Please provide complete information as applicable to your setup.
• Hardware Platform (Jetson / GPU) Jetson orin nano
• DeepStream Version version 6.3
• JetPack Version (valid for Jetson only) jetpack version 5.1.2
• TensorRT Version version 8.5.1
• CUDA version version 11.4
I have used this repository Deploy YOLOv8 with TensorRT and DeepStream SDK | Seeed Studio Wiki to create files
deepstream_app_config.txt and config_infer_primary.txt
File deepstream_app_config.txt
[application]
enable-perf-measurement=1
perf-measurement-interval-sec=5
[tiled-display]
enable=1
rows=1
columns=1
width=1920
height=1080
gpu-id=0
nvbuf-memory-type=0
[source0]
enable=1
type=2
uri=file:///home/kodifly/DeepStream-Yolo/4_classes_yolov9m/DeepStream-Yolo/IMG_7640.MOV
num-sources=1
gpu-id=0
cudadec-memtype=0
[sink0]
enable=1
type=2
sync=0
gpu-id=0
nvbuf-memory-type=0
[osd]
enable=1
gpu-id=0
border-width=5
text-size=15
text-color=1;1;1;1;
text-bg-color=0.3;0.3;0.3;1
font=Serif
show-clock=0
clock-x-offset=800
clock-y-offset=820
clock-text-size=12
clock-color=1;0;0;0
nvbuf-memory-type=0
[streammux]
gpu-id=0
live-source=0
batch-size=1
batched-push-timeout=40000
width=1920
height=1080
enable-padding=0
nvbuf-memory-type=0
[primary-gie]
enable=1
gpu-id=0
gie-unique-id=1
nvbuf-memory-type=0
config-file=config_infer_primary.txt
[tests]
file-loop=0
File config_infer_primary.txt
[property]
gpu-id=0
net-scale-factor=0.0039215697906911373
model-color-format=0
custom-network-config=yolov8m.cfg
model-file=yolov8m.wts
model-engine-file=model_b1_gpu0_fp32.engine
#int8-calib-file=calib.table
labelfile-path=labels.txt
batch-size=1
network-mode=0
num-detected-classes=4
interval=0
gie-unique-id=1
process-mode=1
network-type=0
cluster-mode=2
maintain-aspect-ratio=0
symmetric-padding=1
parse-bbox-func-name=NvDsInferParseYolo
custom-lib-path=nvdsinfer_custom_impl_Yolo/libnvdsinfer_custom_impl_Yolo.so
engine-create-func-name=NvDsInferYoloCudaEngineGet
[class-attrs-all]
nms-iou-threshold=0.45
pre-cluster-threshold=0.25
topk=300
after that I am using a python file to run them
File run_deepstream_app.py
import subprocess
import re
deepstream_config_path = ‘/home/kodifly/DeepStream-Yolo/4_classes_yolov9m/DeepStream-Yolo/deepstream_app_config.txt’
def run_deepstream():
command = f’deepstream-app -c {deepstream_config_path}’

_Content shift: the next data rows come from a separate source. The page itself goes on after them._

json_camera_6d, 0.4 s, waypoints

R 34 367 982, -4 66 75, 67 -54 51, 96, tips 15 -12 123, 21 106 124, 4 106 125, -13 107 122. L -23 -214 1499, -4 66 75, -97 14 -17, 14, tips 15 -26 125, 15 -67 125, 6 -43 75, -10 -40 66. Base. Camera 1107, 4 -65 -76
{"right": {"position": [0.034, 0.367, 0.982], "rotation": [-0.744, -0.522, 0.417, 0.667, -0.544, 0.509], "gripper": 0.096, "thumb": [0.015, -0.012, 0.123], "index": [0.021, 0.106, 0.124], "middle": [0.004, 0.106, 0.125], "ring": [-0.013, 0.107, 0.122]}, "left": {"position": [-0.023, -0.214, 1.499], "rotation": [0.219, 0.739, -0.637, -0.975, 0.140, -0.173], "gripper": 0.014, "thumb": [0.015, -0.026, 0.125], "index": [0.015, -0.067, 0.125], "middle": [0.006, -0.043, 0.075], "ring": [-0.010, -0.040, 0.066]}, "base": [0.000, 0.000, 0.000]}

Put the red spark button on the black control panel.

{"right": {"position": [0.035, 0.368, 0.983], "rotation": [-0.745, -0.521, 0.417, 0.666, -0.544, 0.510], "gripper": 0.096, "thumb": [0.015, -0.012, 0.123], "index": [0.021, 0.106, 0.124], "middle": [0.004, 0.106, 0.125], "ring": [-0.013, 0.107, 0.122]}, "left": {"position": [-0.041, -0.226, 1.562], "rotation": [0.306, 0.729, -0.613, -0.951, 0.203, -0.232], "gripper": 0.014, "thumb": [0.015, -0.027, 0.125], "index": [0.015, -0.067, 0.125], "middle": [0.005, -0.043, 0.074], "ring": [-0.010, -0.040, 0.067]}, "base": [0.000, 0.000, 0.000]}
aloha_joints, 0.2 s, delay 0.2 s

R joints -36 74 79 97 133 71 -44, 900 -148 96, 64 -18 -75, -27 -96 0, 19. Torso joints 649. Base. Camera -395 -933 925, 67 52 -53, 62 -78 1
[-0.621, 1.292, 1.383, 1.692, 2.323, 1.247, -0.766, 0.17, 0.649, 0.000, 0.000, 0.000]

process = subprocess.Popen(command, shell=True, stdout=subprocess.PIPE, stderr=subprocess.PIPE, text=True)
return process
def process_output(process):
try:
# Regular expression to capture class_id, class name, and bbox coordinates
detection_pattern = re.compile(r’Detected class ID: (\d+), name: (\w+), bbox: [(.*?)]')
for line in process.stdout:
if 'Detected class ID:' in line:
match = detection_pattern.search(line)
if match:
class_id, class_name, bbox = match.groups()
print(f'Class ID: {class_id}, Name: {class_name}, Bounding Box: {bbox}')
# Optionally, handle other log messages or errors
if 'Error' in line:
print(f'Error: {line.strip()}')
except Exception as e:
print(f"Error occurred while processing output: {e}")
if name == ‘main’:
# Run DeepStream pipeline
process = run_deepstream()
# Process the output from DeepStream
process_output(process)
# Optionally, wait for DeepStream to complete (if it runs until completion)
process.wait()
It is opening the video window and performing detection on the video window. I am trying to access the class_id, class_name and bounding_box coordinate for further post processing. I have tried it and not been able to extract it. Please suggest some solution or any refrence.